Tabular Modeling Deep Dive

We will be creating a tabular model that predicts salesprice.

Unzipping data

import zipfile

z= zipfile.ZipFile('bluebook-for-bulldozers.zip') #unzip first
z.extractall() #extract

Look at the Data

df = pd.read_csv('TrainAndValid.csv', low_memory=False) #get data from csv file
df.columns
Index(['SalesID', 'SalePrice', 'MachineID', 'ModelID', 'datasource',
       'auctioneerID', 'YearMade', 'MachineHoursCurrentMeter', 'UsageBand',
       'saledate', 'fiModelDesc', 'fiBaseModel', 'fiSecondaryDesc',
       'fiModelSeries', 'fiModelDescriptor', 'ProductSize',
       'fiProductClassDesc', 'state', 'ProductGroup', 'ProductGroupDesc',
       'Drive_System', 'Enclosure', 'Forks', 'Pad_Type', 'Ride_Control',
       'Stick', 'Transmission', 'Turbocharged', 'Blade_Extension',
       'Blade_Width', 'Enclosure_Type', 'Engine_Horsepower', 'Hydraulics',
       'Pushblock', 'Ripper', 'Scarifier', 'Tip_Control', 'Tire_Size',
       'Coupler', 'Coupler_System', 'Grouser_Tracks', 'Hydraulics_Flow',
       'Track_Type', 'Undercarriage_Pad_Width', 'Stick_Length', 'Thumb',
       'Pattern_Changer', 'Grouser_Type', 'Backhoe_Mounting', 'Blade_Type',
       'Travel_Controls', 'Differential_Type', 'Steering_Controls'],
      dtype='object')
df['ProductSize'].unique() #Lets view this oridnal colomn
array([nan, 'Medium', 'Small', 'Large / Medium', 'Mini', 'Large', 'Compact'], dtype=object)
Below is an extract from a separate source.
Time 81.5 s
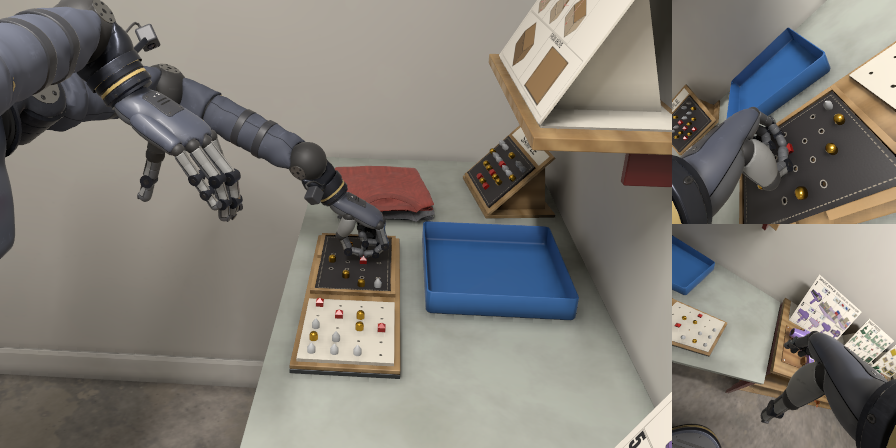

Notice that these seem to be in random order, we should fix this as order has value

sizes = 'Large','Large / Medium','Medium','Small','Mini','Compact' #our desired order
df['ProductSize'] = df['ProductSize'].astype('category') #Turn into categorical variable

df['ProductSize'].cat.set_categories(sizes, ordered=True, inplace=True) #Now we can set our order
df['ProductSize'].unique() 
[NaN, 'Medium', 'Small', 'Large / Medium', 'Mini', 'Large', 'Compact']
Categories (6, object): ['Large' < 'Large / Medium' < 'Medium' < 'Small' < 'Mini' < 'Compact']
dep_var = 'SalePrice' #our label
df[dep_var] = np.log(df[dep_var]) #kaggle wants us to do MNSLE, so we must take log

Decision Trees

A decision tree asks a series of binary question (Yes or No) about the data. Below is an image demostrating a dicision tree:

image

We actually don't know how to come up with these question, so we have the model do it for us!

Handling Dates

We need to handle dates a little differently. Because they don't provide much information, we use feature engineering to create my specific categories. Feature engineering is taken care of by FastAI ToolKit add_datepart.

df = add_datepart(df, 'saledate')
' '.join(o for o in df.columns if o.startswith('sale')) 
'saleWeek saleYear saleMonth saleDay saleDayofweek saleDayofyear saleIs_month_end saleIs_month_start saleIs_quarter_end saleIs_quarter_start saleIs_year_end saleIs_year_start saleElapsed'

Notice the many distinct categories

df_test = pd.read_csv(Path()/'Test.csv', low_memory=False)
df_test = add_datepart(df_test, 'saledate') #Doing the same for test dataset

Using TabularPandas and TabularProc

We actually need to clean our data a little more. Will be using a transform, TabularProc: Specifically Categorify and FillMissing. Categorify replaces columns with numerical categorical columns, and FillMissing replaces missing values with the median of the column.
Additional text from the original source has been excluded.